Federal Reserve set to take big step towards first rate hike

Federal Reserve Chairman Jerome Powell attends the House Financial Services Committee hearing on Capitol Hill in Washington on September 30, 2021.

Al Drago | Reuters

The Federal Reserve is expected to announce a radical policy change on Wednesday that will pave the way for a first interest rate hike next year.

Markets expect the Fed to speed up the end of its bond buying program, changing the end date from June to March.

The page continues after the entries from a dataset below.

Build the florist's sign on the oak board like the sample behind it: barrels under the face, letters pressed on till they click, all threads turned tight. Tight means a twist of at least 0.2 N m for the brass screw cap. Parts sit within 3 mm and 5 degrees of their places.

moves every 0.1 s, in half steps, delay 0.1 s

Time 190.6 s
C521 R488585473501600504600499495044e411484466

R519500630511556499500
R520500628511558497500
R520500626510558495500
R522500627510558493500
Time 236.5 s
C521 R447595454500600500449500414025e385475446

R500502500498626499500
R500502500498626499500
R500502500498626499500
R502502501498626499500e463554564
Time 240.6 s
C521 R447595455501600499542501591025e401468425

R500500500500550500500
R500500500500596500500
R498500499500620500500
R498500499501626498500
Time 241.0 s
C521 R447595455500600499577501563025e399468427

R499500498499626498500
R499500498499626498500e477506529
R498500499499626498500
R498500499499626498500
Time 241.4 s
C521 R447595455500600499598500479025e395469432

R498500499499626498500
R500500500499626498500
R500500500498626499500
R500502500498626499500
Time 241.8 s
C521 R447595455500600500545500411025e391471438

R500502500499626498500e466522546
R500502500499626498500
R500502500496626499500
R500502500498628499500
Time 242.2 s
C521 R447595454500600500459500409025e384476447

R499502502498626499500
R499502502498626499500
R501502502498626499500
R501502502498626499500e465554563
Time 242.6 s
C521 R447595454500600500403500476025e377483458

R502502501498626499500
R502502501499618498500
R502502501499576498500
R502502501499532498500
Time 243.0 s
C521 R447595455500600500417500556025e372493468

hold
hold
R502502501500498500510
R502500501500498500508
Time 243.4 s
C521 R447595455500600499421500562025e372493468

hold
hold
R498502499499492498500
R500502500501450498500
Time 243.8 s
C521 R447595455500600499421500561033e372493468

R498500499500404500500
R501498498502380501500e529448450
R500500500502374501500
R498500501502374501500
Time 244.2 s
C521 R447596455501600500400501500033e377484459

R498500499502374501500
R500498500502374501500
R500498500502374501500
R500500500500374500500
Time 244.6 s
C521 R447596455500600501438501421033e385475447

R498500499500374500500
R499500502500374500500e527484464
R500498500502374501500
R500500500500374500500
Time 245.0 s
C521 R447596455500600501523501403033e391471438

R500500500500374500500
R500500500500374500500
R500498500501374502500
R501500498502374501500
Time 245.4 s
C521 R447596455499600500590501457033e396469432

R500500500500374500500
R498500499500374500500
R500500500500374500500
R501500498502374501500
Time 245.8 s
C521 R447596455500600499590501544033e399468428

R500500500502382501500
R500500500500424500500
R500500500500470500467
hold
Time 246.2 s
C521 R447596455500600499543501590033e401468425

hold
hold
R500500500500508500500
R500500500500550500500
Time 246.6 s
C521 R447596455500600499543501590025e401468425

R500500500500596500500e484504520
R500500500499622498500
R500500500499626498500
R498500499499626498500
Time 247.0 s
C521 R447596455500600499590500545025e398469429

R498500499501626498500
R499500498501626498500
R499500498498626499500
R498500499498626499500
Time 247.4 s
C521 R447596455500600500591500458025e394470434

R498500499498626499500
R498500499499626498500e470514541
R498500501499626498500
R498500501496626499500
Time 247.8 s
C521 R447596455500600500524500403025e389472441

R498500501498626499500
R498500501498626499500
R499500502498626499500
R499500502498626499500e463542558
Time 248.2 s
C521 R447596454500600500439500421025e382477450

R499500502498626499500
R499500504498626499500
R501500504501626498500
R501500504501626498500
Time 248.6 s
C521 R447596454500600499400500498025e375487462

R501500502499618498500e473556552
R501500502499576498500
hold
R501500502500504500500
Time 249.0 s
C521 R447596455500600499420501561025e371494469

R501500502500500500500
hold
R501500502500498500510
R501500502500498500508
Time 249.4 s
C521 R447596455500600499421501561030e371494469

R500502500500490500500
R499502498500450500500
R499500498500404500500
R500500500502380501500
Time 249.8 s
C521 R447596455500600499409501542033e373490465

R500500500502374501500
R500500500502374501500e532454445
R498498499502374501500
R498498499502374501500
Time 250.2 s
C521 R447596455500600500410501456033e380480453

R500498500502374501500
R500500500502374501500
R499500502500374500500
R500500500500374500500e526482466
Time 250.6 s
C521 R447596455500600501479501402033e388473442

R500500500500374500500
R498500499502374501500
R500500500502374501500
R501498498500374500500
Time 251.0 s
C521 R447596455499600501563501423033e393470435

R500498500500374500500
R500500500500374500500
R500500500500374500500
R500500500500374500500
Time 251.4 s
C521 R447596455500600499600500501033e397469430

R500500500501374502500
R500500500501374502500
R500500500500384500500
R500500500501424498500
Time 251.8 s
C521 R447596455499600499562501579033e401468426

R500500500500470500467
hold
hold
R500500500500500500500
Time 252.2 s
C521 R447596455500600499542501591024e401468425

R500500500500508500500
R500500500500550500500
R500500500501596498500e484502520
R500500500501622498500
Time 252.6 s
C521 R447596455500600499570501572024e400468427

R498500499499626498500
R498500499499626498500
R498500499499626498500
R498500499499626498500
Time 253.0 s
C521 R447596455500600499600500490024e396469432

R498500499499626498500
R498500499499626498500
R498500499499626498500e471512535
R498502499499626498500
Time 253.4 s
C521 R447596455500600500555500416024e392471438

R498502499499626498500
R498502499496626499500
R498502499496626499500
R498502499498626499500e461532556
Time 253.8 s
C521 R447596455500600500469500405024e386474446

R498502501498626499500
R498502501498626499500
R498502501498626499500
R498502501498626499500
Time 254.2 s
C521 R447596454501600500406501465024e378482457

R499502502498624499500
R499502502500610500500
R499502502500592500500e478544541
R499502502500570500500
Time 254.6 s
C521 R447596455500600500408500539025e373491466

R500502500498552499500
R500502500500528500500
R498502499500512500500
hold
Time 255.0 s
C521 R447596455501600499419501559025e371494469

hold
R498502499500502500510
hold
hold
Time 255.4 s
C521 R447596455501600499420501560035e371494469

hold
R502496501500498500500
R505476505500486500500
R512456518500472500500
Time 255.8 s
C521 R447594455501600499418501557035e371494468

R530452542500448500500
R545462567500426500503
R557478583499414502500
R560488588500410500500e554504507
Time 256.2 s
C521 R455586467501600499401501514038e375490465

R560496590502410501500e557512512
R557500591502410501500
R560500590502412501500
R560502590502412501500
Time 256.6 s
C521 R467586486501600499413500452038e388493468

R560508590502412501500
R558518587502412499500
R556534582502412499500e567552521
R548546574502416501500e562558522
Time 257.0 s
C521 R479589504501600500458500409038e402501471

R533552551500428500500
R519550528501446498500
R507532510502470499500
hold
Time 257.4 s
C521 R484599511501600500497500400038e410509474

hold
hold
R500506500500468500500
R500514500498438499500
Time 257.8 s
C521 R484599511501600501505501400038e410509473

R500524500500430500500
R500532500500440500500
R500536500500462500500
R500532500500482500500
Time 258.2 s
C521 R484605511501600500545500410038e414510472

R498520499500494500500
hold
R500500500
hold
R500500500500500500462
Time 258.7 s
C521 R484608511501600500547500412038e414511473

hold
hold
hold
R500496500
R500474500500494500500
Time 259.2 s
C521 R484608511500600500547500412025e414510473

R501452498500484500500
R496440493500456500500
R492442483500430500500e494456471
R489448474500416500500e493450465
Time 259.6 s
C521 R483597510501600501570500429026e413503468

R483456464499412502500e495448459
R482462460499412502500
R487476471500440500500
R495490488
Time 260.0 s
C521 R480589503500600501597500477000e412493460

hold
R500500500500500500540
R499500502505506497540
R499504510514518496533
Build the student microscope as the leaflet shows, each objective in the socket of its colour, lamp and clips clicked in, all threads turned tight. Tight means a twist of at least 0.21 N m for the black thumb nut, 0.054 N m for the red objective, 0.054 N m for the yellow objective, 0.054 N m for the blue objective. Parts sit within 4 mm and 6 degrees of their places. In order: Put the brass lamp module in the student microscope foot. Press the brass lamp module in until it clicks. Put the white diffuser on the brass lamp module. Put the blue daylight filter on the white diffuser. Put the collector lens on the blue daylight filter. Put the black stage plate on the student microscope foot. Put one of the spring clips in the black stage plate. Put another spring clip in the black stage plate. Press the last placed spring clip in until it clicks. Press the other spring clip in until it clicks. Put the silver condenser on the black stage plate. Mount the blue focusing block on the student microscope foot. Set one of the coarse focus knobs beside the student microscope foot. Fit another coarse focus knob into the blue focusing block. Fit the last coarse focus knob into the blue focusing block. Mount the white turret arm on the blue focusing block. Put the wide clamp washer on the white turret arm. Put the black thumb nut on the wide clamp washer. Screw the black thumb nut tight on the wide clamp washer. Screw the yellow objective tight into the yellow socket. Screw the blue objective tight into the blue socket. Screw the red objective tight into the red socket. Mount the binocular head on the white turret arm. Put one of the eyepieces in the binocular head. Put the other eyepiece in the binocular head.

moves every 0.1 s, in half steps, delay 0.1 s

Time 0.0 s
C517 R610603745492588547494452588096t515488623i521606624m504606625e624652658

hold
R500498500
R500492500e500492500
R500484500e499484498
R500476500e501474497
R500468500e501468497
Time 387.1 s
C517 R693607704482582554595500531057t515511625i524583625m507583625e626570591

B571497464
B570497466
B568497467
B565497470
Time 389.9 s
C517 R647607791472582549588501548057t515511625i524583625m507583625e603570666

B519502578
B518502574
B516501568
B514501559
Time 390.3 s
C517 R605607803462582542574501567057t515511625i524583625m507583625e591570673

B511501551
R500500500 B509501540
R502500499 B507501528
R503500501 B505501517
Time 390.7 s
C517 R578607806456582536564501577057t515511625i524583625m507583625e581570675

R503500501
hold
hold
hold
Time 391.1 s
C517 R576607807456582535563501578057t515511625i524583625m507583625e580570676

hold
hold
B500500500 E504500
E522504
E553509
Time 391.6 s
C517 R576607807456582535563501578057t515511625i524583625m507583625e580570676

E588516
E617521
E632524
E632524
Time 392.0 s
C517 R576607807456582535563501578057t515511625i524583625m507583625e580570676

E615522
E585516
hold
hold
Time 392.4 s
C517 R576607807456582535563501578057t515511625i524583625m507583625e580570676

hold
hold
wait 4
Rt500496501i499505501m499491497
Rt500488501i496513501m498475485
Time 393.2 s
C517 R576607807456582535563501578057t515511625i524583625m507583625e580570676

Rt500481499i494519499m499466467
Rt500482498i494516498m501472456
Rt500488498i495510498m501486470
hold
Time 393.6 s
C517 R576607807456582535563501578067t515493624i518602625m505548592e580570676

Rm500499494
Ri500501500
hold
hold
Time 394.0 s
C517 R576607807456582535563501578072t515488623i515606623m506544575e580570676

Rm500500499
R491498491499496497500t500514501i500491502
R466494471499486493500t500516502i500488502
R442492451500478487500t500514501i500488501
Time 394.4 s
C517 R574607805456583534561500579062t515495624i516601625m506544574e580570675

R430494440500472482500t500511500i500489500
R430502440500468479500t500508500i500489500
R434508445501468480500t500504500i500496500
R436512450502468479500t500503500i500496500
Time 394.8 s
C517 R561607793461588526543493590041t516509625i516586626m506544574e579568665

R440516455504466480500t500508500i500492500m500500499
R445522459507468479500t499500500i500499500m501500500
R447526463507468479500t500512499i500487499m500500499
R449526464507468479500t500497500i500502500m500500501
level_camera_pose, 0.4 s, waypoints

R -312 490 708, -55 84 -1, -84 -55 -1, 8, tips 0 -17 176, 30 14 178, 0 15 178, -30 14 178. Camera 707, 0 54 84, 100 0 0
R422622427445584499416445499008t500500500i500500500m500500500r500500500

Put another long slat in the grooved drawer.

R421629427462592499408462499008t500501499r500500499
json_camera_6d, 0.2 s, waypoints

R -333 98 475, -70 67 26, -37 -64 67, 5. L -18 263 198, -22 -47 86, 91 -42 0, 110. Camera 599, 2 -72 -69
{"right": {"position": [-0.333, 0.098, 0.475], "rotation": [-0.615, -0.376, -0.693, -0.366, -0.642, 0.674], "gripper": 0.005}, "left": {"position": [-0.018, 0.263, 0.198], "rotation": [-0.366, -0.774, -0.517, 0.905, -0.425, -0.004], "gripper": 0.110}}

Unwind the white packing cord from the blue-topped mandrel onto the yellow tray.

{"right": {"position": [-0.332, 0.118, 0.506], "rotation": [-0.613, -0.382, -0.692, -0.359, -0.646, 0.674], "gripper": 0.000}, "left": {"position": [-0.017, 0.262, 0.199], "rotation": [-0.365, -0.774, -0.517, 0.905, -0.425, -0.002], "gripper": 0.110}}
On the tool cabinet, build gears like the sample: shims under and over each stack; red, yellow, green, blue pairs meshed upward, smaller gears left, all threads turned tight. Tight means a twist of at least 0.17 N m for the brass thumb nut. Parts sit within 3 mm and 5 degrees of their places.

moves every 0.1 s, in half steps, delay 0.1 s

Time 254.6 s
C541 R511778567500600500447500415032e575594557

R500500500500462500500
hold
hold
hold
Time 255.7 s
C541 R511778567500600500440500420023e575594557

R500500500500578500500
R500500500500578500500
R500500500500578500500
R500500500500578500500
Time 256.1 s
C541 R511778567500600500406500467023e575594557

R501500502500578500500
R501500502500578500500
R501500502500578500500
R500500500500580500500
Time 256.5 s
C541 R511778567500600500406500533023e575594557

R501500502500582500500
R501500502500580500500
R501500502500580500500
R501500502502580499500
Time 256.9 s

This would allow the central bank to start raising interest rates from zero, and Fed officials are expected to release a new forecast showing two to three interest rate hikes in 2022 and three to four more in 2023. Previously, there had been no consensus for a rate hike in 2022, although half of Fed officials expected at least one.

After its two-day meeting on Wednesday afternoon, the central bank is also expected to recognize that inflation is no longer the “transitional” or temporary problem that officials thought it was, and that rising prices price could be a bigger threat to the economy. The consumer price index rose 6.8% in November, and it could be still warm in December.

“I think it’s high time to get out of the easing activity,” said Rick Rieder, director of global fixed income investments at BlackRock.

The Fed implemented its quantitative easing program to combat the effects of the pandemic in early 2020, and it also reduced its target federal funds rate to zero.

Market preparation

Fed officials in mid-November began discussing the idea of ​​a faster cut, and they were successful in shifting market expectations to seek an earlier end to the $ 120 billion a month d ‘bond purchases. Market expectations have also shifted regarding the timing of interest rate hikes from late next year to early June.

Rieder said that by ending bond purchases earlier, the Fed is giving itself the opportunity to raise interest rates. “I think they can raise rates in 2022. I don’t think there is any rush,” Rieder said.

He said the Fed could increase twice in 2022 and three to four times in 2023.

“I think the data will determine when they’re going to start. I don’t think the Fed has any clue that they have to start in any given quarter,” he said. Rieder said the Fed would then be able to better understand how far inflation persists and whether the virus continues to pose a risk to the global economy into the new year.

While the Fed should appear hawkish or in tightening mode, Fed Chairman Jerome Powell could be much less hawkish when he addresses the press at 2:30 p.m. ET on Wednesday, 30 minutes after the release of the press release. and forecasts by the central bank. .

“For them to justify accelerating the reduction, the FOMC’s statement must be pretty blunt,” said Vince Reinhart, chief economist at Dreyfus & Mellon. Powell will likely discuss both rising inflation, but also why the Fed might remain somewhat cautious.

“We have taken our ‘transitional’ retirement, but the transition seems to be important because it has made a rapid transition,” said Reinhart. “He could spend time talking about the mutations in the virus and the risks to the outlook and things that could go wrong.”

joker balance sheet

The big wild card for the markets is what the Fed says about its balance sheet, which was $ 4.1 trillion in January 2020 before the pandemic but has swelled to $ 8.7 trillion. As balance sheet securities mature, the Fed replaces them, separately buying billions more in treasury bills each month.

“It would be very surprising for the market if they said that we don’t need to keep the size at these levels,” Rieder said. The Fed is more likely to reduce its balance sheet after raising interest rates, he said.

But the Fed’s final balance sheet reduction could sometimes have an even bigger impact on the market than a hike in interest rates, he said.

Economists at Goldman Sachs have presented a scenario for the runoff, which they believe may be less conservative than it was in the last cycle following the financial crisis. The trickle-down would start if the Fed let the securities simply mature, and by not replacing them, the balance sheet would start to shrink.

“We expect the fourth rate hike to come in the first half of 2023, so our best guess so far is that the runoff will start around that time. Research on balance sheet policy implies that the impact of the runoff on rates interest rate, broader financial conditions, growth, and inflation are expected to be modest, well below that of the rate hikes we expect, ”they wrote in a note. “However, markets have at times reacted strongly to reductions in balance sheet accommodation in the past.”

Diane Swonk, chief economist at Grant Thornton, expects the Fed to discuss the balance sheet at this meeting but take no action.

“I think he will be asked about the track record,” Swonk said. “They tried to let their balance sheet drain before. It’s something we should expect to happen also faster this time around. I don’t think they’ve made that decision yet… I don’t. wouldn’t be surprised to see it in the [meeting] minutes.”